BERPOLITIK itu sudah pasti bertujuan untuk memegang jabatan pemerintahan, baik di level bawah, menengah maupun atas. Tidak ada orang berpolitik apalagi sampai mendirikan partai yang bertujuan hanya untuk menyalurkan hobby atau iseng-iseng belaka.
Namun, berpolitik tidak boleh sembarangan atau semau gue. Sama seperti kegiatan lainnya, berpolitik juga dibatasi oleh etika yaitu norma-norma yang membolehkan atau melarang suatu tindakan dan prilaku berpolitik.
Etika berpolitik atau Etika Politik itu tidak hanya mencakup sopan santun dalam melakukan kegiatan politik semisal apa yang boleh dan tidak boleh dilakukan dalam berkampanye. Juga termasuk Etika politik adalah niat yang terkandung di dalam hati ketika seseorang melakukan aktifitas politik.
Orang yang secara tulus menceburkan diri kedalam kancah politik dengan tujuan untuk memperbaiki situasi dan kondisi bangsa dan negara adalah orang yang memiliki etika politik. Sebaliknya politisi yang terjun ke dunia politik, ikut parpol, dan mendaftarkan diri pada jabatan tertentu hanya demi kepentingan dirinya dan keluarganya, tidak bisa disebut memiliki etika politik.

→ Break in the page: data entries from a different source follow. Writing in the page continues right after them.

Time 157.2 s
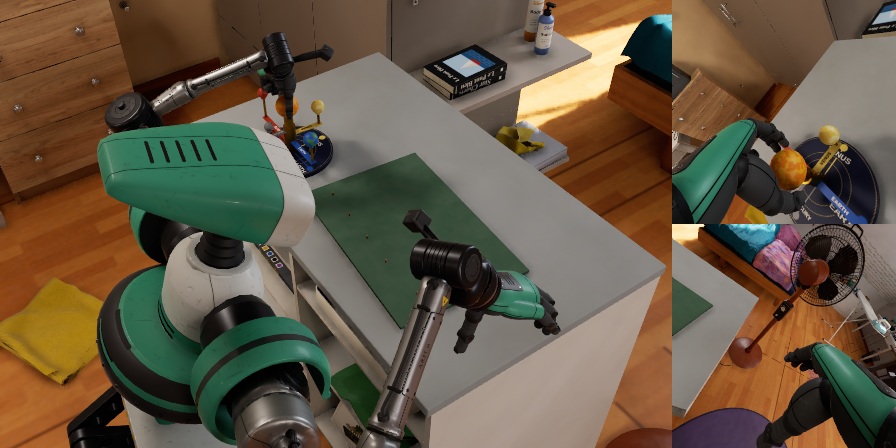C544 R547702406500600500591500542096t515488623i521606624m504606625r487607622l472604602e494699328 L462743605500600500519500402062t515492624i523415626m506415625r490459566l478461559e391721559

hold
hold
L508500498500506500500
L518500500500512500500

Memang tidak akan ada orang yang mampu mengetahui apa yang menjadi niat politisi ketika memasuki dunia politik dan kepartaian. Publik baru bisa menebak ketika niat itu sudah menjadi kenyataan.
Kita tidak akan mampu mengetahui niat seorang calon wakil rakyat, calon presiden, calon gubernur, calon bupati dll, saat mereka berkampanye. Apalagi berkampanye itu adalah masa menebar janji yang belum tentu ditepati nantinya. Kita baru akan tahu apa niat mereka yang sebenarnya ketika mereka sudah menjabat.
Itulah sebabnya banyak dari kita kemudian merasa dikhianati atau ditipu, tepatnya tertipu, saat tahu dan merasakan bahwa prilaku, tindakan dan kebijakan pejabat yang kita pilih ternyata jauh dari janjinya ketika berkampanye.
Sejak gerakan reformasi digulirkan tahun 1999, kita telah mengalami beberapa kali Pemilu atau Pileg, Pilpres dan Pilkada. Dengan demikian kita juga sudah mengalami beberapa kali kita tertipu oleh janji para politisi yang tidak ditepati ketika mereka sudah memegang jabatan.
Kita kecewa sudah tentu tapi masalahnya kita belum tahu cara apa yang paling efektif untuk memberi peringatan kepada pejabat yang ingkar janji atau keliru dalam membuat dan melaksanakan kebijakan. Bagaimanapun pejabat yang tidak aspiratif memang harus terus diingatkan agar mereka lebih mendahulukan kepentingan rakyat daripada kepentingan dirinya dan partainya. Ada etika berpolitik. ***
(Prof DR Amir Santoso, Gurubesar FISIP UI; Rektor Universitas Jayabaya, Jakarta).